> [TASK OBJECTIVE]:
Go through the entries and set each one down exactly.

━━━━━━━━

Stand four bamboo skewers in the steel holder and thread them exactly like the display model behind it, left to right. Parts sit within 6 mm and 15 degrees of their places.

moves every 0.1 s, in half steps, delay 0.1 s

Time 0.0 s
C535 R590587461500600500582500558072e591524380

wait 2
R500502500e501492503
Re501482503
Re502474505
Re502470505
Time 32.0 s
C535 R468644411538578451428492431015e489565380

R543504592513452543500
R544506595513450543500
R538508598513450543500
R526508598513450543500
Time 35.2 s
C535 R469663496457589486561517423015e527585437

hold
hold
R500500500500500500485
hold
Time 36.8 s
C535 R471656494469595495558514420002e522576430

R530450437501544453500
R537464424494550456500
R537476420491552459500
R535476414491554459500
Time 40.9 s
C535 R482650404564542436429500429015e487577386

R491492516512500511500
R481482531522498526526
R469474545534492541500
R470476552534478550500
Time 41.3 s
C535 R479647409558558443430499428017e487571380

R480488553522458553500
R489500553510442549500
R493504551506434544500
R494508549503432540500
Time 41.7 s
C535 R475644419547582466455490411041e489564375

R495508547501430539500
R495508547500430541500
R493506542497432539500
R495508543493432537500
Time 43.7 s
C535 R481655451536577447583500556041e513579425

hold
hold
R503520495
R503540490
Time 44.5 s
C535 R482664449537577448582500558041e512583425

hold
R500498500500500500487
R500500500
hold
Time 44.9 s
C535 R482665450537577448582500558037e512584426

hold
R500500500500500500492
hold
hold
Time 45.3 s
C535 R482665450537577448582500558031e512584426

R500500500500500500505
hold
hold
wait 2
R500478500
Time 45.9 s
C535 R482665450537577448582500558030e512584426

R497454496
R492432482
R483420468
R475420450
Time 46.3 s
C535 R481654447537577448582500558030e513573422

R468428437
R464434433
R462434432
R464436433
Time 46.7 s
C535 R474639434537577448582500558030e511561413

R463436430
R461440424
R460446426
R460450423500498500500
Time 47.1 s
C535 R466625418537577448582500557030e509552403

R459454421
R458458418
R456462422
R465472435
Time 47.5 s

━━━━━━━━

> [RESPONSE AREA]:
Stand four bamboo skewers in the steel holder and thread them exactly like the display model behind it, left to right. Parts sit within 6 mm and 15 degrees of their places.

moves every 0.1 s, in half steps, delay 0.1 s

Time 0.0 s
C535 R590587461500600500582500558072e591524380

wait 2
R500502500e501492503
Re501482503
Re502474505
Re502470505
Time 32.0 s
C535 R468644411538578451428492431015e489565380

R543504592513452543500
R544506595513450543500
R538508598513450543500
R526508598513450543500
Time 35.2 s
C535 R469663496457589486561517423015e527585437

hold
hold
R500500500500500500485
hold
Time 36.8 s
C535 R471656494469595495558514420002e522576430

R530450437501544453500
R537464424494550456500
R537476420491552459500
R535476414491554459500
Time 40.9 s
C535 R482650404564542436429500429015e487577386

R491492516512500511500
R481482531522498526526
R469474545534492541500
R470476552534478550500
Time 41.3 s
C535 R479647409558558443430499428017e487571380

R480488553522458553500
R489500553510442549500
R493504551506434544500
R494508549503432540500
Time 41.7 s
C535 R475644419547582466455490411041e489564375

R495508547501430539500
R495508547500430541500
R493506542497432539500
R495508543493432537500
Time 43.7 s
C535 R481655451536577447583500556041e513579425

hold
hold
R503520495
R503540490
Time 44.5 s
C535 R482664449537577448582500558041e512583425

hold
R500498500500500500487
R500500500
hold
Time 44.9 s
C535 R482665450537577448582500558037e512584426

hold
R500500500500500500492
hold
hold
Time 45.3 s
C535 R482665450537577448582500558031e512584426

R500500500500500500505
hold
hold
wait 2
R500478500
Time 45.9 s
C535 R482665450537577448582500558030e512584426

R497454496
R492432482
R483420468
R475420450
Time 46.3 s
C535 R481654447537577448582500558030e513573422

R468428437
R464434433
R462434432
R464436433
Time 46.7 s
C535 R474639434537577448582500558030e511561413

R463436430
R461440424
R460446426
R460450423500498500500
Time 47.1 s
C535 R466625418537577448582500557030e509552403

R459454421
R458458418
R456462422
R465472435
Time 47.5 s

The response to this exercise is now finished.